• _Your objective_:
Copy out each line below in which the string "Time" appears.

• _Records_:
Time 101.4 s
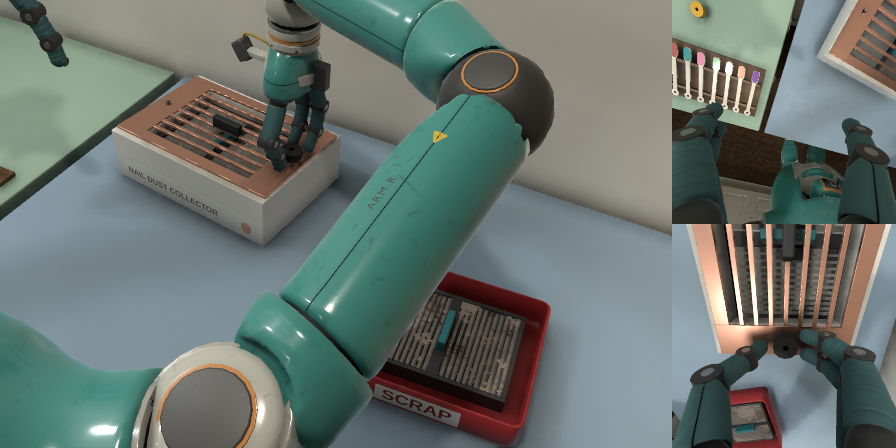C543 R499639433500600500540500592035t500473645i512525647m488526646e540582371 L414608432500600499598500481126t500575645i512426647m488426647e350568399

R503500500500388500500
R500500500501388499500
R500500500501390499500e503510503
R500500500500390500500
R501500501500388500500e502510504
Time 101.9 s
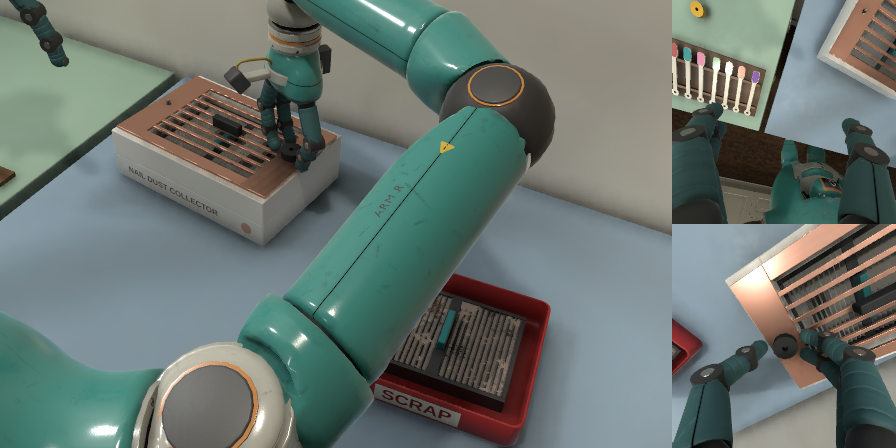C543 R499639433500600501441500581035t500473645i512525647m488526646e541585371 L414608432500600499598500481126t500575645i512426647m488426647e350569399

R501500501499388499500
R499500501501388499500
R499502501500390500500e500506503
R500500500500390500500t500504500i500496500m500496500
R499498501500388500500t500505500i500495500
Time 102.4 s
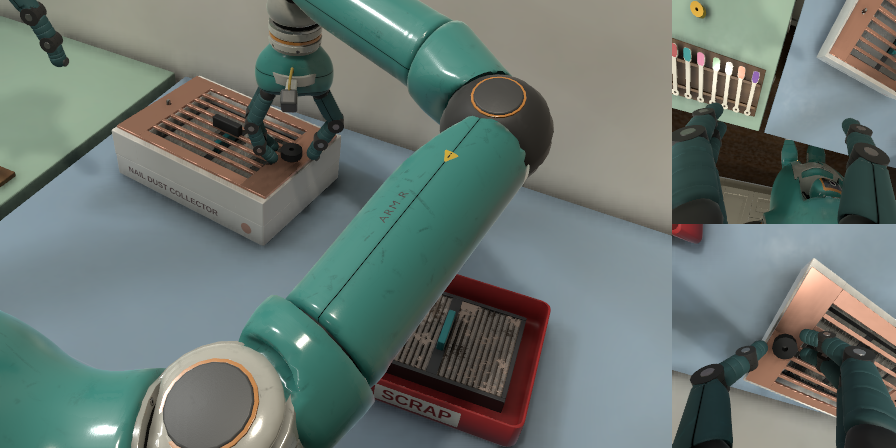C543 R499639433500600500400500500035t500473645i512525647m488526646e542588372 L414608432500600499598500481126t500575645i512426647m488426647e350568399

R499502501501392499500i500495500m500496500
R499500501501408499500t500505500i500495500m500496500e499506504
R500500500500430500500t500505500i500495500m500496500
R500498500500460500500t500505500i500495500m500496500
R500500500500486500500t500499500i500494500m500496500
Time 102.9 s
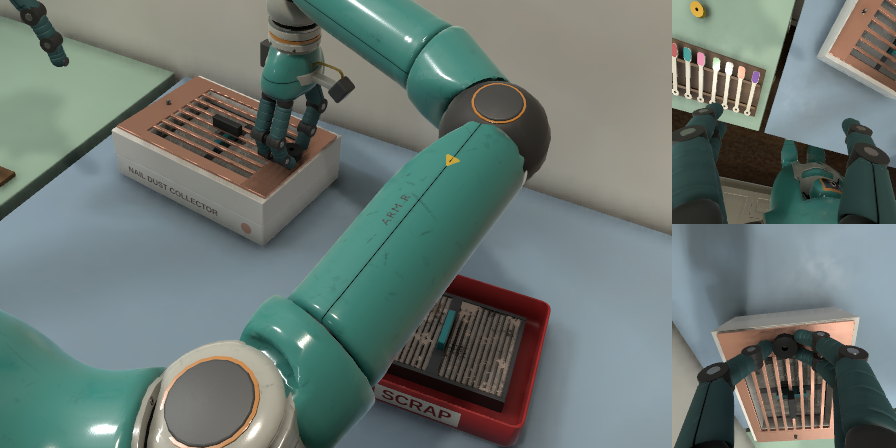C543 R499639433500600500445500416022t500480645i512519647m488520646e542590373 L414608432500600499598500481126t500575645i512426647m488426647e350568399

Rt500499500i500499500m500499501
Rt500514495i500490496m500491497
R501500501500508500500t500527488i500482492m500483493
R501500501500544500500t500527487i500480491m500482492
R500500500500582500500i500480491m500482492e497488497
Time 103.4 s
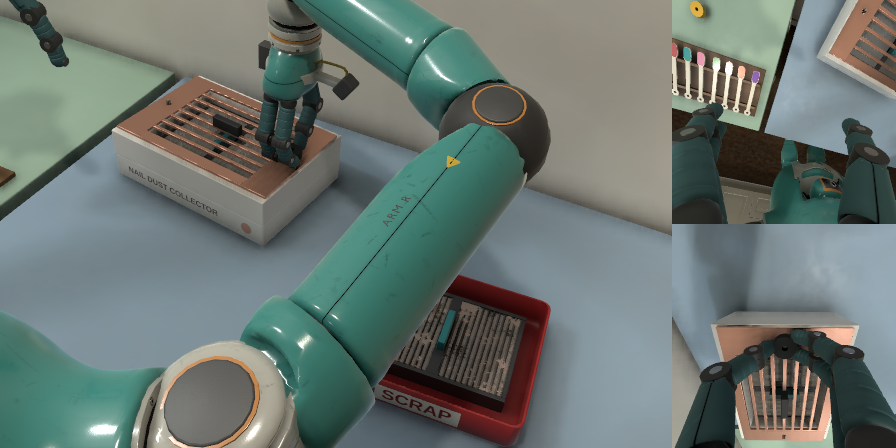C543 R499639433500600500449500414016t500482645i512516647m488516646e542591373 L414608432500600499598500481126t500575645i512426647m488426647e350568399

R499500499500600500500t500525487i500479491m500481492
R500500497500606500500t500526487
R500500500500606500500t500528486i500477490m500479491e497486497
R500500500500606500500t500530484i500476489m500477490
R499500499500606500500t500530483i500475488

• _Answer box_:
Time 101.4 s
Time 101.9 s
Time 102.4 s
Time 102.9 s
Time 103.4 s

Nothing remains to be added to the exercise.